Did anyone try to pluck out PDFs from /dev/urandom? How about from radiotelescope feed? Maybe the first evidence of extraterrestrial life will be some poor alien's tax form?


The digits of pi contain every pdf that ever could and ever will exist.


"Find the earliest valid pdf in consecutive digits of pi"


I mean, the answer is trivially zero, there exists a PDF-like structure somewhere in Pi, and the offset of that doesn't have to be zero, it can start or end anywhere. So the range [0, N] is a valid PDF.


"Find the last byte of the first valid PDF in the binary digits of Pi"

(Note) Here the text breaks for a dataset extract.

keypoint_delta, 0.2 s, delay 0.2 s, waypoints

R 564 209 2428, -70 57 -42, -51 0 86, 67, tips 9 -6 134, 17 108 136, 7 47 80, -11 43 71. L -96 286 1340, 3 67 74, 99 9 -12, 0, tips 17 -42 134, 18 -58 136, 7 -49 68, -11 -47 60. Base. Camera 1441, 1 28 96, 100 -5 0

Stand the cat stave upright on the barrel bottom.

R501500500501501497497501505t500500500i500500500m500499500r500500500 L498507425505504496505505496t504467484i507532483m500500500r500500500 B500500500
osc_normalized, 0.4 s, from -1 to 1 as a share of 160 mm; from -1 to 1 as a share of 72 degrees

Since the PDF also doesn't have to be end-aligned, the answer is trivially [0, infinity].

The first place a valid PDF could be ended, perhaps.

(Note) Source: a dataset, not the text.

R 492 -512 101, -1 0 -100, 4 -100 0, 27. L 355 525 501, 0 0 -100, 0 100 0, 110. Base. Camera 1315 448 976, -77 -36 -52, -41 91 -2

A pdf at [0, N] sorts before the one at [0, N+1], by "first valid pdf".


No, both start at 0. Also, [0, infinity] and [0, infinity+1] are the same thing.



your example fails to satisfy the invariant. 11 is less than infinity.

you're just pasting random python snippits at me now. It's time to move on.

again, just to summarize: PDF files do not have to be zero aligned, and they do not have to be end aligned. Therefore the answer to the question "what is the first segment of Pi that is a valid PDF file" is trivially (0,infinity). That is a correct statement. The non-greedy (in the regex sense) answer to that question will be different, however.


Why is this so hard? If the tuple (0,10) represents the range of a valid pdf, then the next tuple (0,11) is also a valid pdf. Or any after it up to and including (0,infinity).

Note the word "next", implying that (0,10) sorts before (0,11); you even say it yourself "11 is less than infinity". Where I'm from "first" and "less" are related (the first element in a unique sorted list is defined to be less than all other elements). So if there is any valid pdf in pi that can be identified by the range tuple (0,N), then the first valid pdf must occur before N -> infinity. Therefore (0,infinity) can never be the first valid pdf, even though it may be a valid pdf.

Maybe a picture would help:

    Potential pdf file ranges in pi: [(0,0),(0,1),(0,2),(0,3),(0,4),...,(0,N-1),(0,N),(0,N+1),(0,N+2),...,(0,infinity)]
    Is it a valid pdf?                 no    no    no    no    no  (no)  no      yes   yes     yes   (yes) yes
    Which one is first?                                                          ^^^
I thought linking to a python script that shows the order comparison of a tuple (0,N) as less than the tuple (0,N+1) would clearly demonstrate this, but it appears to have failed to communicate that to you. We don't need non-greedy regex rules to do a less than comparison.


Please don't give them any ideas.. the whiteboard interview coding tests are hard enough as it is


How else will we weed out the fakers and people coasting for 10 years? Our CRUD SaaS app needs top people.


Doesn't sound like that hard of a question, given you are provided the structure of the PDF header. I guess it really comes down to substring search.


Imagine if it was a PDF that simply rendered the number 42.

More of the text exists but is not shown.